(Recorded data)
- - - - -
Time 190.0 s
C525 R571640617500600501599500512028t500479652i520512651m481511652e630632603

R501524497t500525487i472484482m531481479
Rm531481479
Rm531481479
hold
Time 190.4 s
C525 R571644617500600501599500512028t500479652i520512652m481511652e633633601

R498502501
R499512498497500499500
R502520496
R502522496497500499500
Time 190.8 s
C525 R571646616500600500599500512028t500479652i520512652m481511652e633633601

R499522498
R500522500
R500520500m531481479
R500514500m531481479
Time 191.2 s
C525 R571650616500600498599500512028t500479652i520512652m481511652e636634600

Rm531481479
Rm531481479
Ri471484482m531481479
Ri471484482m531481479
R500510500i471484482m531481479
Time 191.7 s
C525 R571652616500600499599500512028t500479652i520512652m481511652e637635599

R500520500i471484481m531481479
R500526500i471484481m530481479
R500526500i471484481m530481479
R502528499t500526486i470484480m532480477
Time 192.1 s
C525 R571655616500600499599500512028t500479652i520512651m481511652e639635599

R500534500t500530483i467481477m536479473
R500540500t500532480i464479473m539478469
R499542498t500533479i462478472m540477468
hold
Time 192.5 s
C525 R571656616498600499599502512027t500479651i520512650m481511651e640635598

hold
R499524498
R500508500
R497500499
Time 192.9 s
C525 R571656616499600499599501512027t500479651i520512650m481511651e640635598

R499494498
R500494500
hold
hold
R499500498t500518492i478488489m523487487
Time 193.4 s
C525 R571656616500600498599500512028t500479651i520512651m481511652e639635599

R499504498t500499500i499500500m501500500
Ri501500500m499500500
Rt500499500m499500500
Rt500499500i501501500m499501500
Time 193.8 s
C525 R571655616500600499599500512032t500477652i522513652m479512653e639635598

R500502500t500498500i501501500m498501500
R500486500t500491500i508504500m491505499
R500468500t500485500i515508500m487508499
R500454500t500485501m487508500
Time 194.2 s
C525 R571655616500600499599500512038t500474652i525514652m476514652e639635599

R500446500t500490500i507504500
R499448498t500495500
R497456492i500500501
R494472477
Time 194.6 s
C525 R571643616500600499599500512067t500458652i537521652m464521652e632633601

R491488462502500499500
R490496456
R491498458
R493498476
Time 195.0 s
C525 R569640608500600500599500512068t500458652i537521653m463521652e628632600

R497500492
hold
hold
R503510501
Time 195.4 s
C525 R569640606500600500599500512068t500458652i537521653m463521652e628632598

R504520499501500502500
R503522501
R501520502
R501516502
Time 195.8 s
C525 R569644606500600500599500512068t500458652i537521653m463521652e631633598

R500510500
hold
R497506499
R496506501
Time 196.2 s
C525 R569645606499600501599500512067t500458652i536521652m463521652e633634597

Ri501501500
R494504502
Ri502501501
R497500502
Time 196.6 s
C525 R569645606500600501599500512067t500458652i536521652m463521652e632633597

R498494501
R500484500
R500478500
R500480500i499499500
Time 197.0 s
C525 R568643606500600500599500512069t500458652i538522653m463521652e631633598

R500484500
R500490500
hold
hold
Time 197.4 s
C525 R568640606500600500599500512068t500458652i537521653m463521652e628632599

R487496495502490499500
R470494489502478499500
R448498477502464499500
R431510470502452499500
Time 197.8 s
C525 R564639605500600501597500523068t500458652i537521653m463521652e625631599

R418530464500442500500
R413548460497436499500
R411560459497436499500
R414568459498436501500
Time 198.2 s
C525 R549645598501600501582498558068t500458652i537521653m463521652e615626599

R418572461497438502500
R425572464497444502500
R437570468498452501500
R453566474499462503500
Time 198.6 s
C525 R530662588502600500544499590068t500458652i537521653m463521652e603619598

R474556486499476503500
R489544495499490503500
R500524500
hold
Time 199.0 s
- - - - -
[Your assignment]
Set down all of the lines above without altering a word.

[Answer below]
Time 190.0 s
C525 R571640617500600501599500512028t500479652i520512651m481511652e630632603

R501524497t500525487i472484482m531481479
Rm531481479
Rm531481479
hold
Time 190.4 s
C525 R571644617500600501599500512028t500479652i520512652m481511652e633633601

R498502501
R499512498497500499500
R502520496
R502522496497500499500
Time 190.8 s
C525 R571646616500600500599500512028t500479652i520512652m481511652e633633601

R499522498
R500522500
R500520500m531481479
R500514500m531481479
Time 191.2 s
C525 R571650616500600498599500512028t500479652i520512652m481511652e636634600

Rm531481479
Rm531481479
Ri471484482m531481479
Ri471484482m531481479
R500510500i471484482m531481479
Time 191.7 s
C525 R571652616500600499599500512028t500479652i520512652m481511652e637635599

R500520500i471484481m531481479
R500526500i471484481m530481479
R500526500i471484481m530481479
R502528499t500526486i470484480m532480477
Time 192.1 s
C525 R571655616500600499599500512028t500479652i520512651m481511652e639635599

R500534500t500530483i467481477m536479473
R500540500t500532480i464479473m539478469
R499542498t500533479i462478472m540477468
hold
Time 192.5 s
C525 R571656616498600499599502512027t500479651i520512650m481511651e640635598

hold
R499524498
R500508500
R497500499
Time 192.9 s
C525 R571656616499600499599501512027t500479651i520512650m481511651e640635598

R499494498
R500494500
hold
hold
R499500498t500518492i478488489m523487487
Time 193.4 s
C525 R571656616500600498599500512028t500479651i520512651m481511652e639635599

R499504498t500499500i499500500m501500500
Ri501500500m499500500
Rt500499500m499500500
Rt500499500i501501500m499501500
Time 193.8 s
C525 R571655616500600499599500512032t500477652i522513652m479512653e639635598

R500502500t500498500i501501500m498501500
R500486500t500491500i508504500m491505499
R500468500t500485500i515508500m487508499
R500454500t500485501m487508500
Time 194.2 s
C525 R571655616500600499599500512038t500474652i525514652m476514652e639635599

R500446500t500490500i507504500
R499448498t500495500
R497456492i500500501
R494472477
Time 194.6 s
C525 R571643616500600499599500512067t500458652i537521652m464521652e632633601

R491488462502500499500
R490496456
R491498458
R493498476
Time 195.0 s
C525 R569640608500600500599500512068t500458652i537521653m463521652e628632600

R497500492
hold
hold
R503510501
Time 195.4 s
C525 R569640606500600500599500512068t500458652i537521653m463521652e628632598

R504520499501500502500
R503522501
R501520502
R501516502
Time 195.8 s
C525 R569644606500600500599500512068t500458652i537521653m463521652e631633598

R500510500
hold
R497506499
R496506501
Time 196.2 s
C525 R569645606499600501599500512067t500458652i536521652m463521652e633634597

Ri501501500
R494504502
Ri502501501
R497500502
Time 196.6 s
C525 R569645606500600501599500512067t500458652i536521652m463521652e632633597

R498494501
R500484500
R500478500
R500480500i499499500
Time 197.0 s
C525 R568643606500600500599500512069t500458652i538522653m463521652e631633598

R500484500
R500490500
hold
hold
Time 197.4 s
C525 R568640606500600500599500512068t500458652i537521653m463521652e628632599

R487496495502490499500
R470494489502478499500
R448498477502464499500
R431510470502452499500
Time 197.8 s
C525 R564639605500600501597500523068t500458652i537521653m463521652e625631599

R418530464500442500500
R413548460497436499500
R411560459497436499500
R414568459498436501500
Time 198.2 s
C525 R549645598501600501582498558068t500458652i537521653m463521652e615626599

R418572461497438502500
R425572464497444502500
R437570468498452501500
R453566474499462503500
Time 198.6 s
C525 R530662588502600500544499590068t500458652i537521653m463521652e603619598

R474556486499476503500
R489544495499490503500
R500524500
hold
Time 199.0 s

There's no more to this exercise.